A plane belonging to Saudi's national airline (file photo)

Saudi Arabia is reportedly planning to allow the entire commercial flights to and from Israel to use the kingdom’s airspace, and also to provide charter flights for Muslims in the occupied territories during the annual Hajj pilgrimage amid US push to broker a normalization deal between the Tel Aviv regime and Riyadh.

Citing people familiar with the matter, a CNN report on Wednesday said Saudi Arabia was preparing to make the announcement this week as US President Joe Biden visits the region on an official state trip that would include a direct flight from Israel to Jeddah on Friday.

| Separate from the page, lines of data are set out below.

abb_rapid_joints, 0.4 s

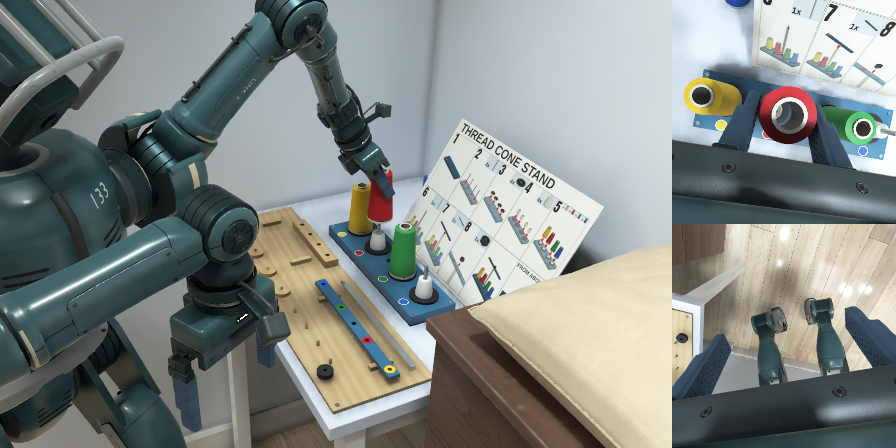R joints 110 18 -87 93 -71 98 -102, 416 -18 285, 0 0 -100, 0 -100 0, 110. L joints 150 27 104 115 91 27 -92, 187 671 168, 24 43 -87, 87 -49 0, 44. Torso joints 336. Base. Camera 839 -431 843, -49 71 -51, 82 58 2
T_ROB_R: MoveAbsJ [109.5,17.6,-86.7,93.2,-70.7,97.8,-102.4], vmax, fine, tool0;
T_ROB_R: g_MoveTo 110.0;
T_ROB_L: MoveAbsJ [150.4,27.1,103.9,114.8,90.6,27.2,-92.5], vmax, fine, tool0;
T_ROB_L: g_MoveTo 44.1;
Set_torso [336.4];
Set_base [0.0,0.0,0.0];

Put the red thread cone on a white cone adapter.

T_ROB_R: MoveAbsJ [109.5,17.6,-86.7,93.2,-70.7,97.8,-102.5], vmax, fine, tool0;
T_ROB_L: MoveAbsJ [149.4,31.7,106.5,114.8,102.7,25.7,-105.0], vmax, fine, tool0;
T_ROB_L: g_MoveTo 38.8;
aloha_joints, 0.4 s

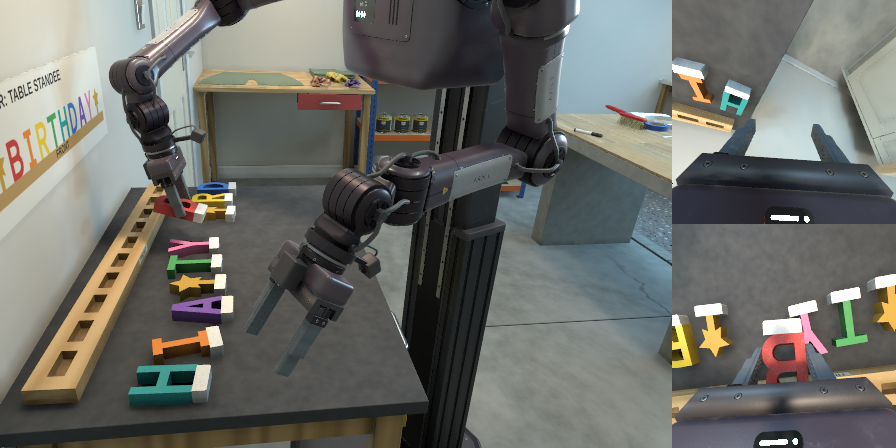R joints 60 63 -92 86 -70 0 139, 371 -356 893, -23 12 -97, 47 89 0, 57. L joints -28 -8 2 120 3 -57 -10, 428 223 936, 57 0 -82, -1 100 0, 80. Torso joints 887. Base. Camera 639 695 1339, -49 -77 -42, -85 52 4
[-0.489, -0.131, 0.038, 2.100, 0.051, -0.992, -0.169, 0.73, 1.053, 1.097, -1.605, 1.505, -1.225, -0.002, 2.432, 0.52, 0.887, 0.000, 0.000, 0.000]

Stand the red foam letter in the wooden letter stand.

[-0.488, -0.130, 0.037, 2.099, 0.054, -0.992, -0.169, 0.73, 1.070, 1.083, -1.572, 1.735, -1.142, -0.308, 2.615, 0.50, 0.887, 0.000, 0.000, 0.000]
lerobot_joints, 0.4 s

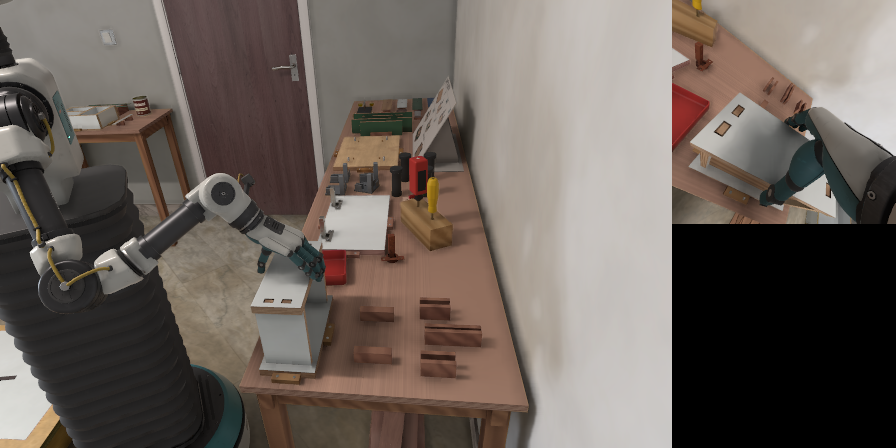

“Saudi Arabia is expected to announce this week that it will allow all commercial flights to and from Israel to use its airspace" and allow the Muslims in the occupied territories "to take charter flights directly to Saudi Arabia to participate in the Hajj, the annual pilgrimage to Mecca,” the report said.

The overflight approval was said to significantly shorten journeys from the occupied territories to India, China and elsewhere.

The CNN report also said Biden would fly directly to Saudi Arabia from Israel, a move that the US president described as a "small symbol of the budding relations" between the two countries as well as “steps toward normalization.”

Biden touched down in Israel on Wednesday for his first trip to the occupied territories as the US president, and was welcomed by the regime’s caretaker PM, Yair Lapid, former PMs Naftali Bennett and Benjamin Netanyahu, and Israeli president Isaac Herzog.

The US president is to spend two days in occupied al-Quds for talks with Israeli leaders before heading to the West Bank, where he will meet Palestinian President Mahmoud Abbas on Friday.

Afterward, he will take a direct flight from Israel to the Saudi Arabian port city of Jeddah on the Red Sea for talks with Saudi officials and to take part in a summit of Persian Gulf allies.    

Biden is scheduled to meet Saudi crown prince Mohammed bin Salman and other regional leaders during the high-profile visit, amid speculation that Biden will be aggressively pushing for normalization between Riyadh and Tel Aviv.

The United Arab Emirates, Bahrain, Sudan and Morocco in 2020 became the first Arab countries in decades to normalize relations with Israel in a deal brokered by former US President Donald Trump.

Saudi Arabia is yet to jump on the bandwagon, but the two sides have seen growing contacts and de-facto rapprochement in recent years, despite claims that it is committed to the 2002 so-called Arab Peace Initiative, which conditions normalizing ties with Israel on the establishment of an independent, sovereign Palestinian state within the 1967 borders.

The kingdom in November 2020 granted permission for Israeli airlines to use its airspace, hours before the first Israeli flight to the UAE was set to take off.

Palestinian leaders, activists and ordinary people have repeatedly rejected Arab-Israeli normalization deals as “a stab in the back of the Palestinian cause and the Palestinian people.”

Israeli media: US set up Iron Dome batteries in Saudi Arabia in 2020

Meanwhile, Lebanon's al-Manar television network cited the Israeli regime's Channel 11 as saying on Thursday that the US had set up two Iron Dome batteries in Saudi Arabia in 2020 to defend the kingdom’s Aramco oil refinery against Yemen’s retaliatory attacks.

“The Americans installed two Israeli Iron Dome batteries in Saudi Arabia two years ago to protect Aramco fields from Yemeni attacks with missiles and drones,” al-Manar said.

Saudi Arabia’s Aramco oil company, which serves as the backbone of the kingdom’s economy, has on several occasions come under attacks from Yemeni forces in reprisal for the years-long Saudi aggression against the impoverished country.

The Yemeni forces have never ceased their defensive activities throughout the entire course of the war that the kingdom and its allies launched in 2015 to return power to Yemen’s former pro-Riyadh government.

The war has stopped well short of all of its goals, despite killing hundreds of thousands of Yemenis and turning the entire country into the scene of the world’s worst humanitarian crisis.